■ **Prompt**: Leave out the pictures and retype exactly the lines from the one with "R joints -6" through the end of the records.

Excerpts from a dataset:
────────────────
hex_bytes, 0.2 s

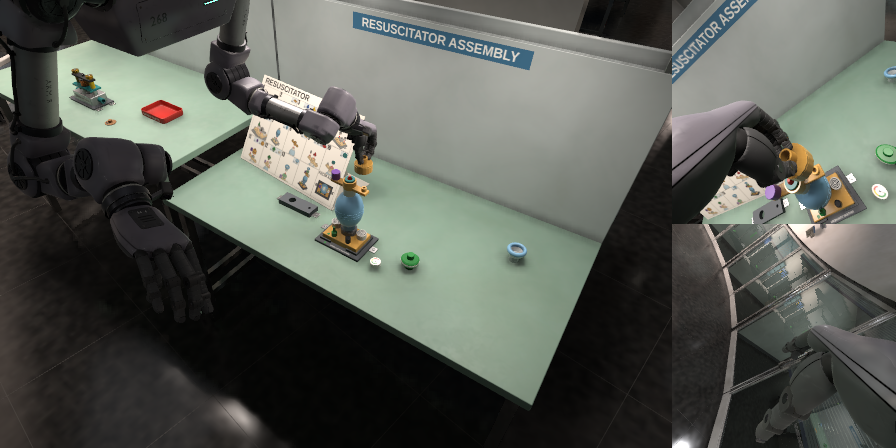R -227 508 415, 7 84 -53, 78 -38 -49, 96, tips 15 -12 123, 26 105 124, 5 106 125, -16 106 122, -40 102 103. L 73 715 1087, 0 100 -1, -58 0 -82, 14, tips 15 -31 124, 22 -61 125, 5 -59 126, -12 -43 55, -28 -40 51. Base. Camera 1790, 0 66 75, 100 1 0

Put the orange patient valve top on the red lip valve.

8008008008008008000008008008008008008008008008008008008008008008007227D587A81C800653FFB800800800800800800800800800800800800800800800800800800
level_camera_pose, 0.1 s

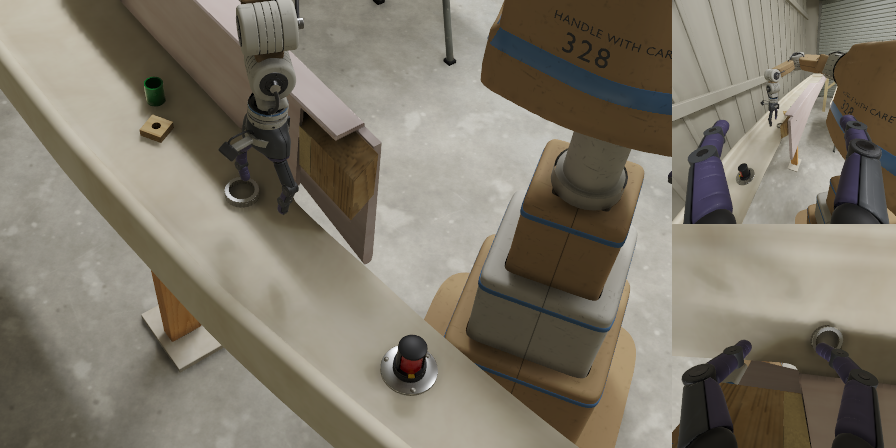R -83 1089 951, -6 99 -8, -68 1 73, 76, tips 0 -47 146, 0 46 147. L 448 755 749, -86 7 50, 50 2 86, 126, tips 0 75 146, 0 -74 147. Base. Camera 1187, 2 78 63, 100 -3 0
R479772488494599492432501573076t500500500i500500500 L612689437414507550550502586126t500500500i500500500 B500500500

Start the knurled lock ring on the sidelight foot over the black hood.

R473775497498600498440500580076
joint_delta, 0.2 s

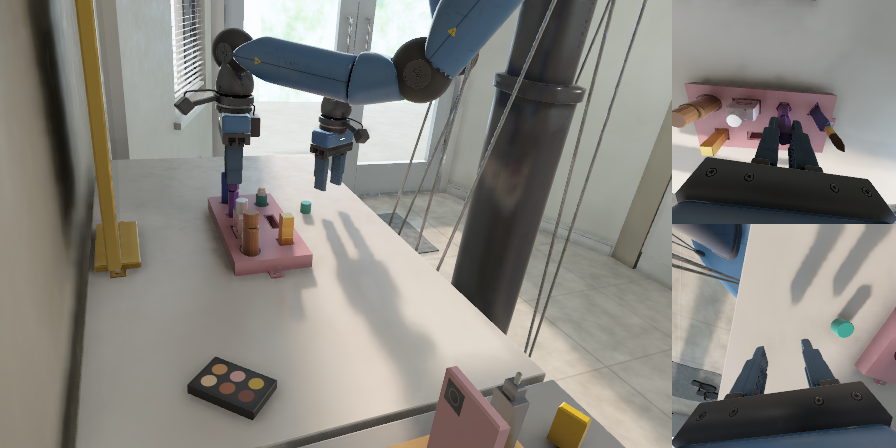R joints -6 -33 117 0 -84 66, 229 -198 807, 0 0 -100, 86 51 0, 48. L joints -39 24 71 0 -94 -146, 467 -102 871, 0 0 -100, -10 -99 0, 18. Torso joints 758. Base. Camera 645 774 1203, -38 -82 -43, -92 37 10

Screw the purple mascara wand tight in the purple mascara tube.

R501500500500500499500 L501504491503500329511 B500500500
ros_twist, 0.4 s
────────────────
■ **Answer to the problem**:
R joints -6 -33 117 0 -84 66, 229 -198 807, 0 0 -100, 86 51 0, 48. L joints -39 24 71 0 -94 -146, 467 -102 871, 0 0 -100, -10 -99 0, 18. Torso joints 758. Base. Camera 645 774 1203, -38 -82 -43, -92 37 10

Screw the purple mascara wand tight in the purple mascara tube.

R501500500500500499500 L501504491503500329511 B500500500
ros_twist, 0.4 s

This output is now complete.